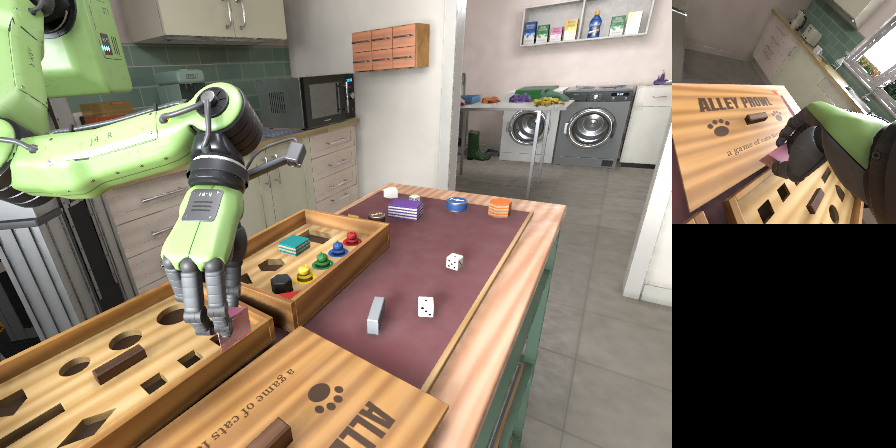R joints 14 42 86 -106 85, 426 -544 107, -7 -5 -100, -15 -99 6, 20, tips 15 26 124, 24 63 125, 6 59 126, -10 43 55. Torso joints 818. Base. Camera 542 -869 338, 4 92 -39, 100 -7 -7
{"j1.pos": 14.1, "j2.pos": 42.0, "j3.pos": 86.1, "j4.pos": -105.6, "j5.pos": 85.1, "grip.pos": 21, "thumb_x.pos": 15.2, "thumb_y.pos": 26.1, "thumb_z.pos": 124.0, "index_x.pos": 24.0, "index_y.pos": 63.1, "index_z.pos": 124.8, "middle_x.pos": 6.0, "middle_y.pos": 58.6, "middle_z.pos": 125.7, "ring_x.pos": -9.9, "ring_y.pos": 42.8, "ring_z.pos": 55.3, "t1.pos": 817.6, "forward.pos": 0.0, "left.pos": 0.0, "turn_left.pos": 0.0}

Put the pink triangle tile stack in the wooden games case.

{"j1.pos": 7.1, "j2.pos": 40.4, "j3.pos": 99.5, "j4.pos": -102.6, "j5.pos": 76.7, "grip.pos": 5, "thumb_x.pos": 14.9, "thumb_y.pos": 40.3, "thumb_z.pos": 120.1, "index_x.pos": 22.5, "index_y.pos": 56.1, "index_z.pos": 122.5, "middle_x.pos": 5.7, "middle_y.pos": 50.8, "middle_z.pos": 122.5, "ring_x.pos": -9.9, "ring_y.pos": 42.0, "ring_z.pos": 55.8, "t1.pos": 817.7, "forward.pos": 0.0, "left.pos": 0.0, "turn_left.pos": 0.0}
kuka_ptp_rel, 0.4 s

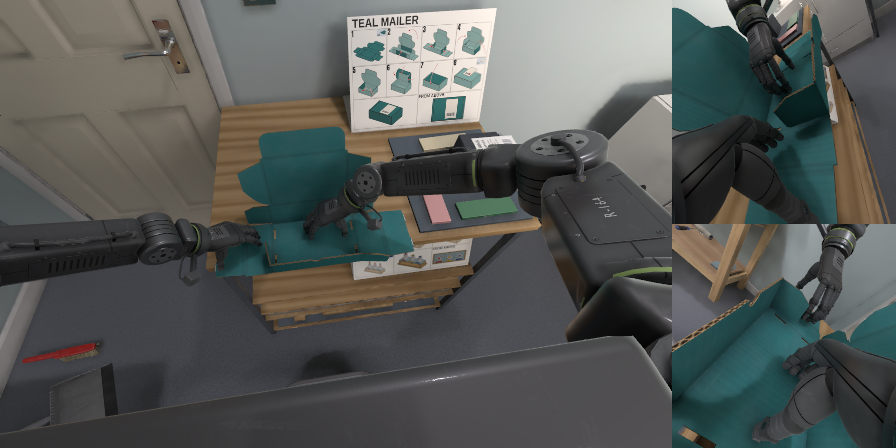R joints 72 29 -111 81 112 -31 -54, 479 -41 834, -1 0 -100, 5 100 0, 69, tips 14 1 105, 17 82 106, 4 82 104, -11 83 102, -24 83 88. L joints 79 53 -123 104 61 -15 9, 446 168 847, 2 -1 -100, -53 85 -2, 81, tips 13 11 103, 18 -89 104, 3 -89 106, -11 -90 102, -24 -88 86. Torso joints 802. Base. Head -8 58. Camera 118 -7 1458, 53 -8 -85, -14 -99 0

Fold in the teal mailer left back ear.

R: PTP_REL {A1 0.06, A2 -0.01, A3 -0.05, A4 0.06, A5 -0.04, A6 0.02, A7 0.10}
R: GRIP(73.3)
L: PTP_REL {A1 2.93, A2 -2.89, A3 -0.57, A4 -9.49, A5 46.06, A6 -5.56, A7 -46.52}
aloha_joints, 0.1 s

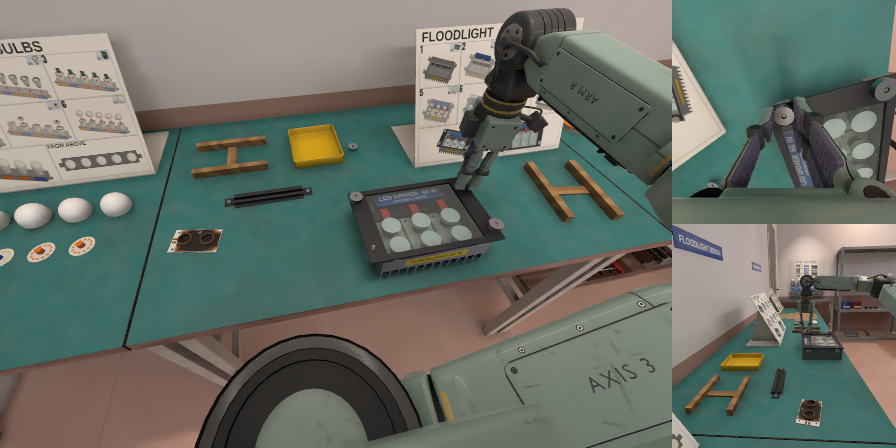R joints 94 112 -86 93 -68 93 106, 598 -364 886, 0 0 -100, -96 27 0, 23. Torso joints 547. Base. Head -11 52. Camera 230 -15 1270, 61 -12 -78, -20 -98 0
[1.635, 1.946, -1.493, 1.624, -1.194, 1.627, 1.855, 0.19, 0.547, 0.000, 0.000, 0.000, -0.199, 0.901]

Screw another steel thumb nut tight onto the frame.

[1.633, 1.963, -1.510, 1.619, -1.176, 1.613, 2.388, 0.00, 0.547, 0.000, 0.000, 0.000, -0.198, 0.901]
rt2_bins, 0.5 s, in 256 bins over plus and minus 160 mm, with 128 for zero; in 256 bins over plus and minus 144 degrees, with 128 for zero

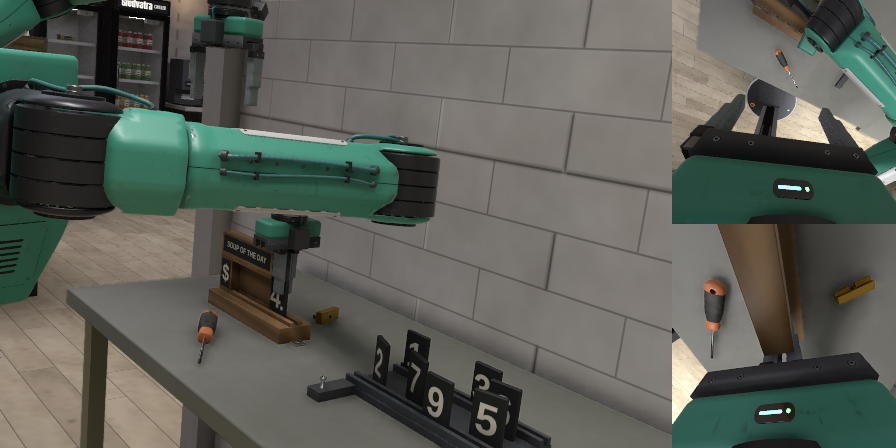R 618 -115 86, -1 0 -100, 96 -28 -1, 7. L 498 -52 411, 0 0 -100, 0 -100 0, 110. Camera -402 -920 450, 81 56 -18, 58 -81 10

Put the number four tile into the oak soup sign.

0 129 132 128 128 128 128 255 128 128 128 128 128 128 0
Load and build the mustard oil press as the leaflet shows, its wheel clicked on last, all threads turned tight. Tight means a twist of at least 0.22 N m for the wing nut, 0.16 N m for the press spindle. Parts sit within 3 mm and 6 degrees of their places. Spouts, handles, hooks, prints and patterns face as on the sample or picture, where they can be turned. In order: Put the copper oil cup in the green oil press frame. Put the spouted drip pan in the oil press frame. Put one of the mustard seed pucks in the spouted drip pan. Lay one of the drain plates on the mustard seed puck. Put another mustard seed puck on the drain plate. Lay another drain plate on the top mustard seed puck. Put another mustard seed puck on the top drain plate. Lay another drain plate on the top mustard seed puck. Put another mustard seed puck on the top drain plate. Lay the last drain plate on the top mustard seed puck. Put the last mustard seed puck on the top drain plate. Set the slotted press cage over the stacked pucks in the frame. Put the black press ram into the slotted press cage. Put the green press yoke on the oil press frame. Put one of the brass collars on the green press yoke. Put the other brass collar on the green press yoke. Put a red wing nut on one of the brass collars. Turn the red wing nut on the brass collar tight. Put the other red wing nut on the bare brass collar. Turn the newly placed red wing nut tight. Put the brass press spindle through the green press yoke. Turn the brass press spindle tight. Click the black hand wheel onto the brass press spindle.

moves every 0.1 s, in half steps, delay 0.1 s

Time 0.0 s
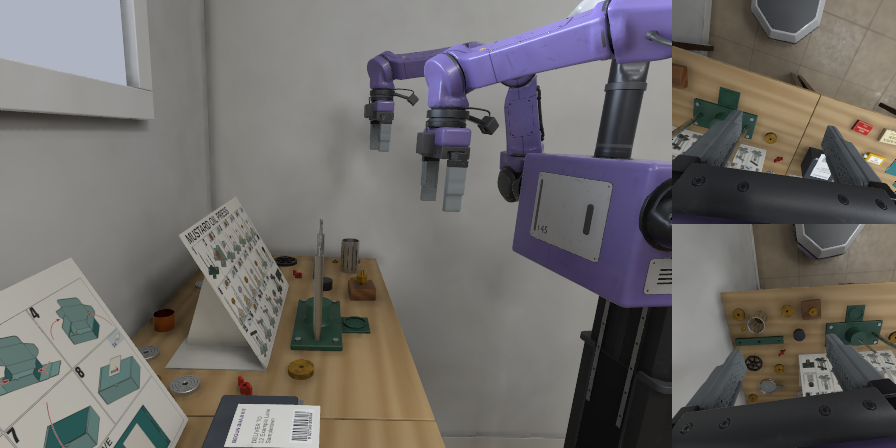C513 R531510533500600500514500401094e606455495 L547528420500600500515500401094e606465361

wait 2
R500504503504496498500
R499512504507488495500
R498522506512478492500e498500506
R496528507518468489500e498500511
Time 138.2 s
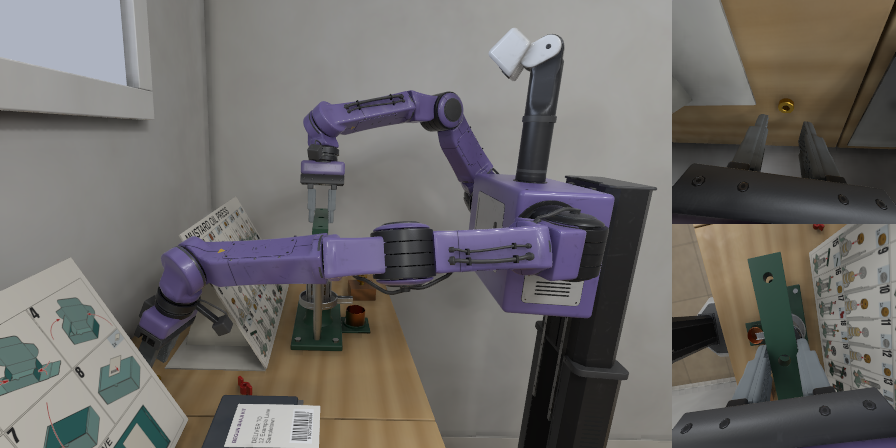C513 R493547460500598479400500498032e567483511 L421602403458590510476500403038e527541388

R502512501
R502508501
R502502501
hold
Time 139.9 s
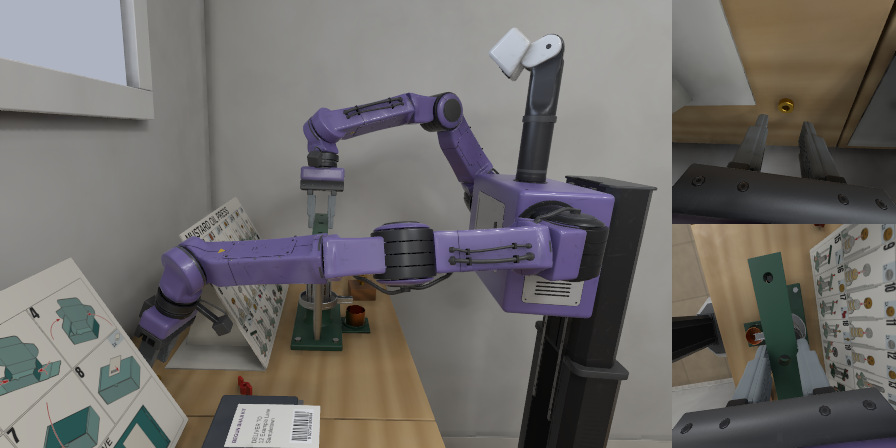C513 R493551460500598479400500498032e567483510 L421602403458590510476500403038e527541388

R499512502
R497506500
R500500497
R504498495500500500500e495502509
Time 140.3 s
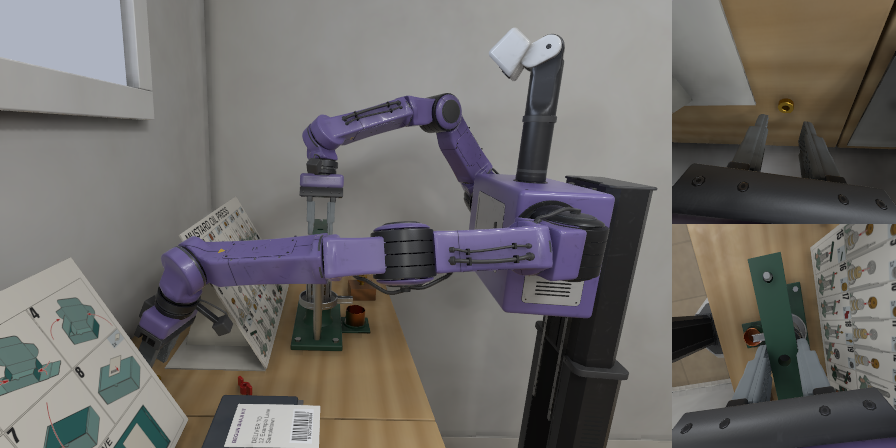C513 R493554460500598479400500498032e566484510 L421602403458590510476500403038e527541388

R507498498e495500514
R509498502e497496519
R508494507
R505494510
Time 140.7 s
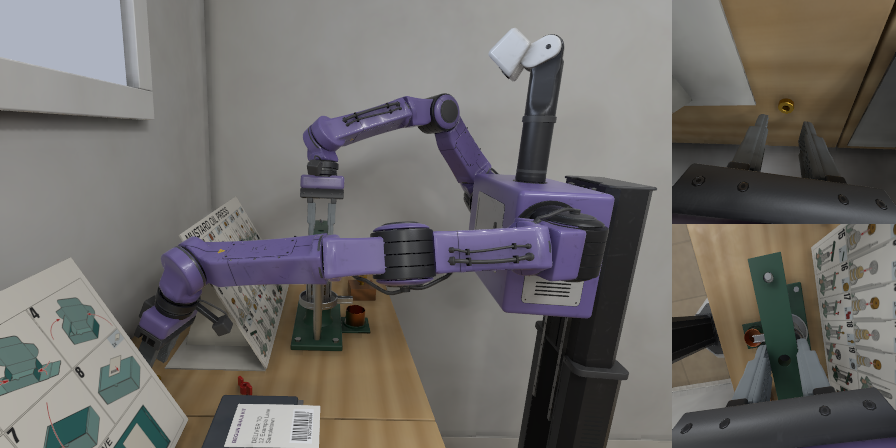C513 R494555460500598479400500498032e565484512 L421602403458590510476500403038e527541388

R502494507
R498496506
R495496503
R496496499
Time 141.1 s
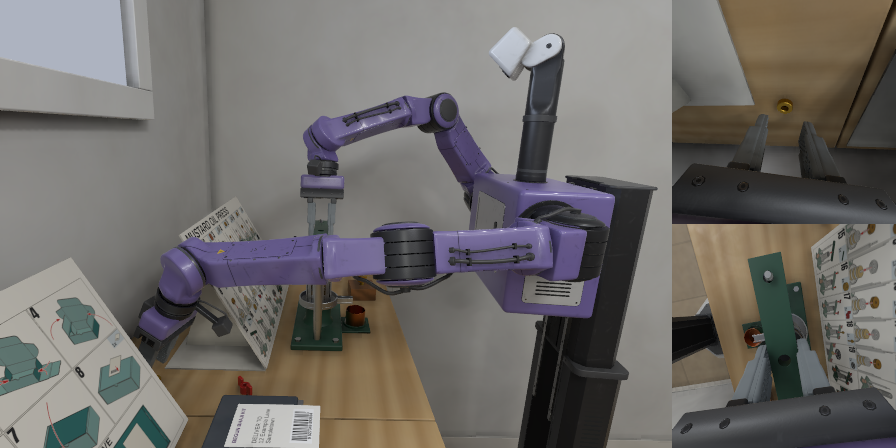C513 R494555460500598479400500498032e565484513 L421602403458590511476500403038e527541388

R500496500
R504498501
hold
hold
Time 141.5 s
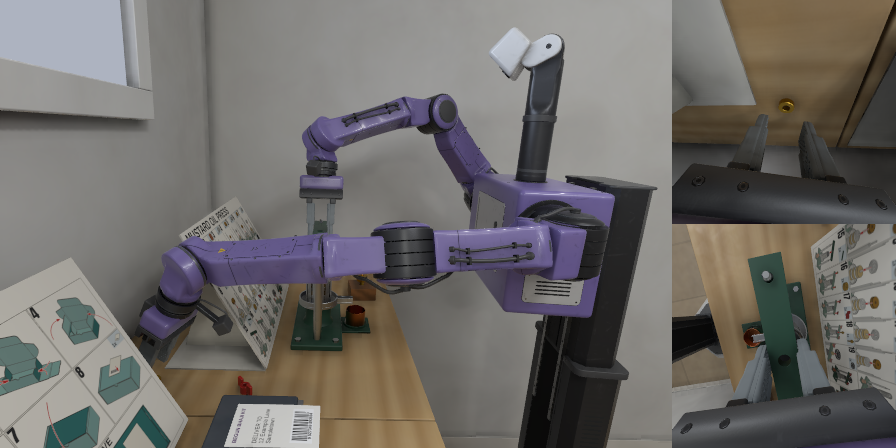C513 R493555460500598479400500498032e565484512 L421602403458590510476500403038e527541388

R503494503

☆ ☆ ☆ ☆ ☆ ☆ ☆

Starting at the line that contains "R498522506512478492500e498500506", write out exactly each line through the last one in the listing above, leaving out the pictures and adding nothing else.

R498522506512478492500e498500506
R496528507518468489500e498500511
Time 138.2 s
C513 R493547460500598479400500498032e567483511 L421602403458590510476500403038e527541388

R502512501
R502508501
R502502501
hold
Time 139.9 s
C513 R493551460500598479400500498032e567483510 L421602403458590510476500403038e527541388

R499512502
R497506500
R500500497
R504498495500500500500e495502509
Time 140.3 s
C513 R493554460500598479400500498032e566484510 L421602403458590510476500403038e527541388

R507498498e495500514
R509498502e497496519
R508494507
R505494510
Time 140.7 s
C513 R494555460500598479400500498032e565484512 L421602403458590510476500403038e527541388

R502494507
R498496506
R495496503
R496496499
Time 141.1 s
C513 R494555460500598479400500498032e565484513 L421602403458590511476500403038e527541388

R500496500
R504498501
hold
hold
Time 141.5 s
C513 R493555460500598479400500498032e565484512 L421602403458590510476500403038e527541388

R503494503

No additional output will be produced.